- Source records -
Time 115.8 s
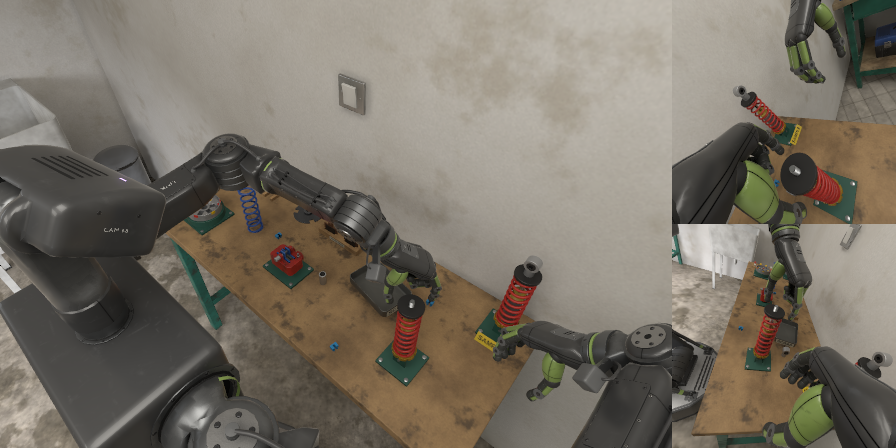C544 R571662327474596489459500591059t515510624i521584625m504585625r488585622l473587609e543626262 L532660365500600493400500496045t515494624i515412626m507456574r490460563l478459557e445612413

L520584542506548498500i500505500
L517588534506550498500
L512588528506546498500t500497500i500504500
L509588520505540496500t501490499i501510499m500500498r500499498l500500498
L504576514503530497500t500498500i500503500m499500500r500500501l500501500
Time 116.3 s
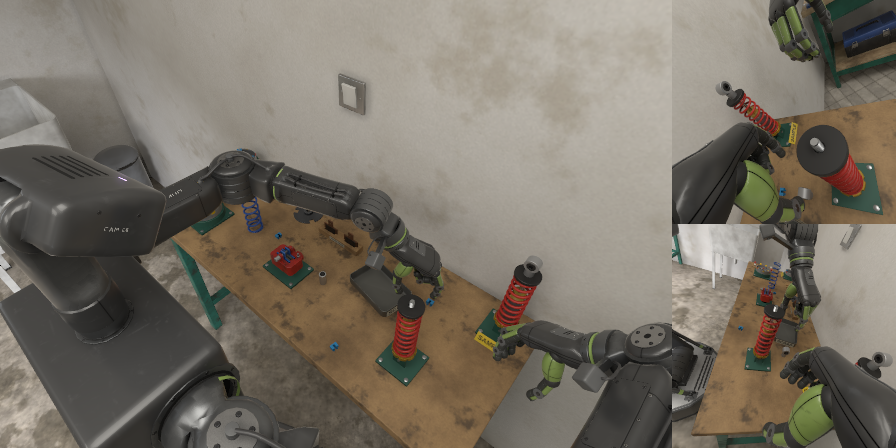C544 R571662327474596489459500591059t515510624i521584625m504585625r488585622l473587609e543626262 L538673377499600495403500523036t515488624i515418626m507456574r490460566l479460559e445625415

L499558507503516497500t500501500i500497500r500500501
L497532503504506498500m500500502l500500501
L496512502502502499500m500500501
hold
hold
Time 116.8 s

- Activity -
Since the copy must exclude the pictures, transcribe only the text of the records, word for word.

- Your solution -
Time 115.8 s
C544 R571662327474596489459500591059t515510624i521584625m504585625r488585622l473587609e543626262 L532660365500600493400500496045t515494624i515412626m507456574r490460563l478459557e445612413

L520584542506548498500i500505500
L517588534506550498500
L512588528506546498500t500497500i500504500
L509588520505540496500t501490499i501510499m500500498r500499498l500500498
L504576514503530497500t500498500i500503500m499500500r500500501l500501500
Time 116.3 s
C544 R571662327474596489459500591059t515510624i521584625m504585625r488585622l473587609e543626262 L538673377499600495403500523036t515488624i515418626m507456574r490460566l479460559e445625415

L499558507503516497500t500501500i500497500r500500501
L497532503504506498500m500500502l500500501
L496512502502502499500m500500501
hold
hold
Time 116.8 s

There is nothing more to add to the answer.